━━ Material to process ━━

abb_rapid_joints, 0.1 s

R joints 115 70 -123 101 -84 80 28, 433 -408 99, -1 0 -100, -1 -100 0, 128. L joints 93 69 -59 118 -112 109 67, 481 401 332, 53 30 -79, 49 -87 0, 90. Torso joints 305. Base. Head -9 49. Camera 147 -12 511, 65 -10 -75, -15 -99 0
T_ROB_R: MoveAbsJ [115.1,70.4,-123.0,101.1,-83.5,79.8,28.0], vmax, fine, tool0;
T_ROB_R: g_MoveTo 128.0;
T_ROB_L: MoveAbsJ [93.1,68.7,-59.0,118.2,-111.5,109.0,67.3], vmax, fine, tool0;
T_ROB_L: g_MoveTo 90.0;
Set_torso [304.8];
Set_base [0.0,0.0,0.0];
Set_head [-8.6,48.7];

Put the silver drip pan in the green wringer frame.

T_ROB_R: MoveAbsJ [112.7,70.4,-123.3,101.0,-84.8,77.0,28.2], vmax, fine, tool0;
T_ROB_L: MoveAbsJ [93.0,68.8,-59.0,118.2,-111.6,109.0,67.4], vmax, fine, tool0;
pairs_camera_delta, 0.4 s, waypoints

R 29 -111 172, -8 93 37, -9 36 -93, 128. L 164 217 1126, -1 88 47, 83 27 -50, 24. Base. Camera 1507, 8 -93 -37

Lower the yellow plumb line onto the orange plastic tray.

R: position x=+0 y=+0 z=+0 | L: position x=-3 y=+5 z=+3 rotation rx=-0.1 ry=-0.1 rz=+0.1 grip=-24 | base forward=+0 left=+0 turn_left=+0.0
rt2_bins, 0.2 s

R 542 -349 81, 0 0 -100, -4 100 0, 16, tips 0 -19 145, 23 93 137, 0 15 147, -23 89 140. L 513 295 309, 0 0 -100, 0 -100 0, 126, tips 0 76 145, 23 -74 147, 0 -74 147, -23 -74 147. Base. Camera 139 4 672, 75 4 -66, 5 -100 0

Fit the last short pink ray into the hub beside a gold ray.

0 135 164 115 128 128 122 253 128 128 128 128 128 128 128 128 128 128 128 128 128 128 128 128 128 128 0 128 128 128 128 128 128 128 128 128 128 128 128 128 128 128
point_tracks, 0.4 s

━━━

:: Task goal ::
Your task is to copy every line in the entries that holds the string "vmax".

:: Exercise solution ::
T_ROB_R: MoveAbsJ [115.1,70.4,-123.0,101.1,-83.5,79.8,28.0], vmax, fine, tool0;
T_ROB_L: MoveAbsJ [93.1,68.7,-59.0,118.2,-111.5,109.0,67.3], vmax, fine, tool0;
T_ROB_R: MoveAbsJ [112.7,70.4,-123.3,101.0,-84.8,77.0,28.2], vmax, fine, tool0;
T_ROB_L: MoveAbsJ [93.0,68.8,-59.0,118.2,-111.6,109.0,67.4], vmax, fine, tool0;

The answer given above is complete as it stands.